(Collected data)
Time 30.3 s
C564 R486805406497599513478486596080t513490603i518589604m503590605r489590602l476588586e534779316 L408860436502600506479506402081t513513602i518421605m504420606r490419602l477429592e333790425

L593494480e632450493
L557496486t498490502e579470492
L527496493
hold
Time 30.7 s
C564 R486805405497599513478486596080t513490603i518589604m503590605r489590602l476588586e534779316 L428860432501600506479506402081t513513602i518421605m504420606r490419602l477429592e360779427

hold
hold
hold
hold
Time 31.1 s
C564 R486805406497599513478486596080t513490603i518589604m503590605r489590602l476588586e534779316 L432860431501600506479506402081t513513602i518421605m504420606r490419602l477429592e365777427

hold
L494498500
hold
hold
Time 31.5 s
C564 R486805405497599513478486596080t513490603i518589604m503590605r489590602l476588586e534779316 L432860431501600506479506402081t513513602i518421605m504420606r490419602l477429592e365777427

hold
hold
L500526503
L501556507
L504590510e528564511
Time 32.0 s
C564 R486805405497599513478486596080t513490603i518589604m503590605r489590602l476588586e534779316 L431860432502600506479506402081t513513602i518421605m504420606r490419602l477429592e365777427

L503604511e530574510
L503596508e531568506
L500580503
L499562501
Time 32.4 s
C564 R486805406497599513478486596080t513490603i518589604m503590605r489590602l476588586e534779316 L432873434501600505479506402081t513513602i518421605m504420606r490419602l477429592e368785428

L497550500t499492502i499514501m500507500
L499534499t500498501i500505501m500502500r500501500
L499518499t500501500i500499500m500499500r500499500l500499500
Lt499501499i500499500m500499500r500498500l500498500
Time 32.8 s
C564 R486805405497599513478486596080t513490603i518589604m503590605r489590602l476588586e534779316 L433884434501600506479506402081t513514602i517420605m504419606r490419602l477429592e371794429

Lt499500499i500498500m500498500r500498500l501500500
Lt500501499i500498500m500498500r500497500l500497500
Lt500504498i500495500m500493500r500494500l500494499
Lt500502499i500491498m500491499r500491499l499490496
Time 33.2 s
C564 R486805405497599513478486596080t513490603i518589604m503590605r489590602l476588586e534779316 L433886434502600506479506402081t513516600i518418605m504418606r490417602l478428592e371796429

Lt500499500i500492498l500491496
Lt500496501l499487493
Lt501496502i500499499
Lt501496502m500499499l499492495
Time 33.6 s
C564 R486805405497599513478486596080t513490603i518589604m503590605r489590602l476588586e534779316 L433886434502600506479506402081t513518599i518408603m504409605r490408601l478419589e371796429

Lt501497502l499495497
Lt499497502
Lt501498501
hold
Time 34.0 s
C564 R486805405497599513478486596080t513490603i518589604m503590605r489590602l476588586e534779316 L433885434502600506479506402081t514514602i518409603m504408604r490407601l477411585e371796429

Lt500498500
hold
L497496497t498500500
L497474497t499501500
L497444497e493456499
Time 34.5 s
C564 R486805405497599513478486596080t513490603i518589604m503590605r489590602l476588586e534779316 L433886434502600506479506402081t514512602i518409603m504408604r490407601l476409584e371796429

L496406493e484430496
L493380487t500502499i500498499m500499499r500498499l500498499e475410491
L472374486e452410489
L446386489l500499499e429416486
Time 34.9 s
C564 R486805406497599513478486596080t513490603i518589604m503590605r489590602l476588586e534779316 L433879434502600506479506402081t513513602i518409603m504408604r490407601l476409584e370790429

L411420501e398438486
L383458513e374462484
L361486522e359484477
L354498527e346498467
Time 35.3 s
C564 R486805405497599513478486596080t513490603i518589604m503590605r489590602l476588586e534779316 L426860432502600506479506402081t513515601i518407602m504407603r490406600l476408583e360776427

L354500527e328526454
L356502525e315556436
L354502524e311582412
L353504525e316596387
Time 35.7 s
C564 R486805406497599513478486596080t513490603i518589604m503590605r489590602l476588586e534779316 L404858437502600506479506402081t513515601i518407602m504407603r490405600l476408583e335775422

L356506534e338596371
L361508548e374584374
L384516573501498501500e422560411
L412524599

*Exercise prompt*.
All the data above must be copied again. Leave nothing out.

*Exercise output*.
Time 30.3 s
C564 R486805406497599513478486596080t513490603i518589604m503590605r489590602l476588586e534779316 L408860436502600506479506402081t513513602i518421605m504420606r490419602l477429592e333790425

L593494480e632450493
L557496486t498490502e579470492
L527496493
hold
Time 30.7 s
C564 R486805405497599513478486596080t513490603i518589604m503590605r489590602l476588586e534779316 L428860432501600506479506402081t513513602i518421605m504420606r490419602l477429592e360779427

hold
hold
hold
hold
Time 31.1 s
C564 R486805406497599513478486596080t513490603i518589604m503590605r489590602l476588586e534779316 L432860431501600506479506402081t513513602i518421605m504420606r490419602l477429592e365777427

hold
L494498500
hold
hold
Time 31.5 s
C564 R486805405497599513478486596080t513490603i518589604m503590605r489590602l476588586e534779316 L432860431501600506479506402081t513513602i518421605m504420606r490419602l477429592e365777427

hold
hold
L500526503
L501556507
L504590510e528564511
Time 32.0 s
C564 R486805405497599513478486596080t513490603i518589604m503590605r489590602l476588586e534779316 L431860432502600506479506402081t513513602i518421605m504420606r490419602l477429592e365777427

L503604511e530574510
L503596508e531568506
L500580503
L499562501
Time 32.4 s
C564 R486805406497599513478486596080t513490603i518589604m503590605r489590602l476588586e534779316 L432873434501600505479506402081t513513602i518421605m504420606r490419602l477429592e368785428

L497550500t499492502i499514501m500507500
L499534499t500498501i500505501m500502500r500501500
L499518499t500501500i500499500m500499500r500499500l500499500
Lt499501499i500499500m500499500r500498500l500498500
Time 32.8 s
C564 R486805405497599513478486596080t513490603i518589604m503590605r489590602l476588586e534779316 L433884434501600506479506402081t513514602i517420605m504419606r490419602l477429592e371794429

Lt499500499i500498500m500498500r500498500l501500500
Lt500501499i500498500m500498500r500497500l500497500
Lt500504498i500495500m500493500r500494500l500494499
Lt500502499i500491498m500491499r500491499l499490496
Time 33.2 s
C564 R486805405497599513478486596080t513490603i518589604m503590605r489590602l476588586e534779316 L433886434502600506479506402081t513516600i518418605m504418606r490417602l478428592e371796429

Lt500499500i500492498l500491496
Lt500496501l499487493
Lt501496502i500499499
Lt501496502m500499499l499492495
Time 33.6 s
C564 R486805405497599513478486596080t513490603i518589604m503590605r489590602l476588586e534779316 L433886434502600506479506402081t513518599i518408603m504409605r490408601l478419589e371796429

Lt501497502l499495497
Lt499497502
Lt501498501
hold
Time 34.0 s
C564 R486805405497599513478486596080t513490603i518589604m503590605r489590602l476588586e534779316 L433885434502600506479506402081t514514602i518409603m504408604r490407601l477411585e371796429

Lt500498500
hold
L497496497t498500500
L497474497t499501500
L497444497e493456499
Time 34.5 s
C564 R486805405497599513478486596080t513490603i518589604m503590605r489590602l476588586e534779316 L433886434502600506479506402081t514512602i518409603m504408604r490407601l476409584e371796429

L496406493e484430496
L493380487t500502499i500498499m500499499r500498499l500498499e475410491
L472374486e452410489
L446386489l500499499e429416486
Time 34.9 s
C564 R486805406497599513478486596080t513490603i518589604m503590605r489590602l476588586e534779316 L433879434502600506479506402081t513513602i518409603m504408604r490407601l476409584e370790429

L411420501e398438486
L383458513e374462484
L361486522e359484477
L354498527e346498467
Time 35.3 s
C564 R486805405497599513478486596080t513490603i518589604m503590605r489590602l476588586e534779316 L426860432502600506479506402081t513515601i518407602m504407603r490406600l476408583e360776427

L354500527e328526454
L356502525e315556436
L354502524e311582412
L353504525e316596387
Time 35.7 s
C564 R486805406497599513478486596080t513490603i518589604m503590605r489590602l476588586e534779316 L404858437502600506479506402081t513515601i518407602m504407603r490405600l476408583e335775422

L356506534e338596371
L361508548e374584374
L384516573501498501500e422560411
L412524599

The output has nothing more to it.